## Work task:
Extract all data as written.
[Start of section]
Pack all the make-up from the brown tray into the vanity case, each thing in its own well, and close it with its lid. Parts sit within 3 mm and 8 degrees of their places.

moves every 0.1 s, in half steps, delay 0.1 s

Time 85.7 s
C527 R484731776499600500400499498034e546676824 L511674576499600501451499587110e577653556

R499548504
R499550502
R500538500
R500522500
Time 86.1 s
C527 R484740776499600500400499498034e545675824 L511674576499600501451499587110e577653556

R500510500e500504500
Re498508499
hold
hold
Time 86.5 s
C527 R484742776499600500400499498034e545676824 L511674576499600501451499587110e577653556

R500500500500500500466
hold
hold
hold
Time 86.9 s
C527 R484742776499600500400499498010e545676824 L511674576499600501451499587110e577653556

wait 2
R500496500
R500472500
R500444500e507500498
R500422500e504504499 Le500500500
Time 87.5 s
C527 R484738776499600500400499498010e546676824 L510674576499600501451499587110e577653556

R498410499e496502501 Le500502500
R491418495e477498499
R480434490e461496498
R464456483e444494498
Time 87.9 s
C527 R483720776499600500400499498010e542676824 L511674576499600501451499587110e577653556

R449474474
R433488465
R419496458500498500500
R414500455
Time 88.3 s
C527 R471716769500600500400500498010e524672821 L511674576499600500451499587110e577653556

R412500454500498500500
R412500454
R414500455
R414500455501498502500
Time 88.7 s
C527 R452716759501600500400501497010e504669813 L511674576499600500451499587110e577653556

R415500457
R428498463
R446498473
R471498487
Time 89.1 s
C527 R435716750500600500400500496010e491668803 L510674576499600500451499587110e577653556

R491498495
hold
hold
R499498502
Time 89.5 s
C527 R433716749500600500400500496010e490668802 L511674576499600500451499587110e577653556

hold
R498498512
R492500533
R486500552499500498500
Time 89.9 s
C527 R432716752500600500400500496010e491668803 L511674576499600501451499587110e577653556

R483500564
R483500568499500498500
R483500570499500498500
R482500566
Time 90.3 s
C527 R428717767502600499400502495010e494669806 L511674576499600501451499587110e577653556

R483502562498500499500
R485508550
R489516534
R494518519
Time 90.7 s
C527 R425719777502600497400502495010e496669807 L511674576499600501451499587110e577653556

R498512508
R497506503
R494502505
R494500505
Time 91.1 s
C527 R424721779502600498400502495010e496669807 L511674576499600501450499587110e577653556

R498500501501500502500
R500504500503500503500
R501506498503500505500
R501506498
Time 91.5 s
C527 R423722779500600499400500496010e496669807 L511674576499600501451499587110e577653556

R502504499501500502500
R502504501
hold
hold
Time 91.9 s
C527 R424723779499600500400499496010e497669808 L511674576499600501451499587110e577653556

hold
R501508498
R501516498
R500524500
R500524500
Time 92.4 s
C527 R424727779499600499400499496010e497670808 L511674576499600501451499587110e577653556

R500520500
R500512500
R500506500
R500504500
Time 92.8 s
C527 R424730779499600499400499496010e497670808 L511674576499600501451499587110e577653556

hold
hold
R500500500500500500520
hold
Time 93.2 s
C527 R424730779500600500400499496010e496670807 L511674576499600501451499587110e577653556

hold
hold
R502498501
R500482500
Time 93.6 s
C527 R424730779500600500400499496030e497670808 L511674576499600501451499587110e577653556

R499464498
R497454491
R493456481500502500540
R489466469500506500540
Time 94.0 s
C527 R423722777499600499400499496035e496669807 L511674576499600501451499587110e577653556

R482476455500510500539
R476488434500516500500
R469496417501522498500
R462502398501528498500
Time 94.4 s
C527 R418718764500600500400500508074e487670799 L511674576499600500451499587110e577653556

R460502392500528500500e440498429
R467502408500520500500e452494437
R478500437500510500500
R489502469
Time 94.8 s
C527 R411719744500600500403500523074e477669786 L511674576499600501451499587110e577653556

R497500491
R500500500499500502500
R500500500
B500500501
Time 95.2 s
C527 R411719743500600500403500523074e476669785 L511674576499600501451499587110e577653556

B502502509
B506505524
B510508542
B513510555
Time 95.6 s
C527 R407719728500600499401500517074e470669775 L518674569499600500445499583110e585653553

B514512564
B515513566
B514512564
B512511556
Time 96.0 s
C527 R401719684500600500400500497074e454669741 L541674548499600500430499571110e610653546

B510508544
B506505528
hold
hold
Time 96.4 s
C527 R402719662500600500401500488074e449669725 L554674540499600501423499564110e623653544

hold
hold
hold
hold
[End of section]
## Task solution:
Pack all the make-up from the brown tray into the vanity case, each thing in its own well, and close it with its lid. Parts sit within 3 mm and 8 degrees of their places.

moves every 0.1 s, in half steps, delay 0.1 s

Time 85.7 s
C527 R484731776499600500400499498034e546676824 L511674576499600501451499587110e577653556

R499548504
R499550502
R500538500
R500522500
Time 86.1 s
C527 R484740776499600500400499498034e545675824 L511674576499600501451499587110e577653556

R500510500e500504500
Re498508499
hold
hold
Time 86.5 s
C527 R484742776499600500400499498034e545676824 L511674576499600501451499587110e577653556

R500500500500500500466
hold
hold
hold
Time 86.9 s
C527 R484742776499600500400499498010e545676824 L511674576499600501451499587110e577653556

wait 2
R500496500
R500472500
R500444500e507500498
R500422500e504504499 Le500500500
Time 87.5 s
C527 R484738776499600500400499498010e546676824 L510674576499600501451499587110e577653556

R498410499e496502501 Le500502500
R491418495e477498499
R480434490e461496498
R464456483e444494498
Time 87.9 s
C527 R483720776499600500400499498010e542676824 L511674576499600501451499587110e577653556

R449474474
R433488465
R419496458500498500500
R414500455
Time 88.3 s
C527 R471716769500600500400500498010e524672821 L511674576499600500451499587110e577653556

R412500454500498500500
R412500454
R414500455
R414500455501498502500
Time 88.7 s
C527 R452716759501600500400501497010e504669813 L511674576499600500451499587110e577653556

R415500457
R428498463
R446498473
R471498487
Time 89.1 s
C527 R435716750500600500400500496010e491668803 L510674576499600500451499587110e577653556

R491498495
hold
hold
R499498502
Time 89.5 s
C527 R433716749500600500400500496010e490668802 L511674576499600500451499587110e577653556

hold
R498498512
R492500533
R486500552499500498500
Time 89.9 s
C527 R432716752500600500400500496010e491668803 L511674576499600501451499587110e577653556

R483500564
R483500568499500498500
R483500570499500498500
R482500566
Time 90.3 s
C527 R428717767502600499400502495010e494669806 L511674576499600501451499587110e577653556

R483502562498500499500
R485508550
R489516534
R494518519
Time 90.7 s
C527 R425719777502600497400502495010e496669807 L511674576499600501451499587110e577653556

R498512508
R497506503
R494502505
R494500505
Time 91.1 s
C527 R424721779502600498400502495010e496669807 L511674576499600501450499587110e577653556

R498500501501500502500
R500504500503500503500
R501506498503500505500
R501506498
Time 91.5 s
C527 R423722779500600499400500496010e496669807 L511674576499600501451499587110e577653556

R502504499501500502500
R502504501
hold
hold
Time 91.9 s
C527 R424723779499600500400499496010e497669808 L511674576499600501451499587110e577653556

hold
R501508498
R501516498
R500524500
R500524500
Time 92.4 s
C527 R424727779499600499400499496010e497670808 L511674576499600501451499587110e577653556

R500520500
R500512500
R500506500
R500504500
Time 92.8 s
C527 R424730779499600499400499496010e497670808 L511674576499600501451499587110e577653556

hold
hold
R500500500500500500520
hold
Time 93.2 s
C527 R424730779500600500400499496010e496670807 L511674576499600501451499587110e577653556

hold
hold
R502498501
R500482500
Time 93.6 s
C527 R424730779500600500400499496030e497670808 L511674576499600501451499587110e577653556

R499464498
R497454491
R493456481500502500540
R489466469500506500540
Time 94.0 s
C527 R423722777499600499400499496035e496669807 L511674576499600501451499587110e577653556

R482476455500510500539
R476488434500516500500
R469496417501522498500
R462502398501528498500
Time 94.4 s
C527 R418718764500600500400500508074e487670799 L511674576499600500451499587110e577653556

R460502392500528500500e440498429
R467502408500520500500e452494437
R478500437500510500500
R489502469
Time 94.8 s
C527 R411719744500600500403500523074e477669786 L511674576499600501451499587110e577653556

R497500491
R500500500499500502500
R500500500
B500500501
Time 95.2 s
C527 R411719743500600500403500523074e476669785 L511674576499600501451499587110e577653556

B502502509
B506505524
B510508542
B513510555
Time 95.6 s
C527 R407719728500600499401500517074e470669775 L518674569499600500445499583110e585653553

B514512564
B515513566
B514512564
B512511556
Time 96.0 s
C527 R401719684500600500400500497074e454669741 L541674548499600500430499571110e610653546

B510508544
B506505528
hold
hold
Time 96.4 s
C527 R402719662500600500401500488074e449669725 L554674540499600501423499564110e623653544

hold
hold
hold
hold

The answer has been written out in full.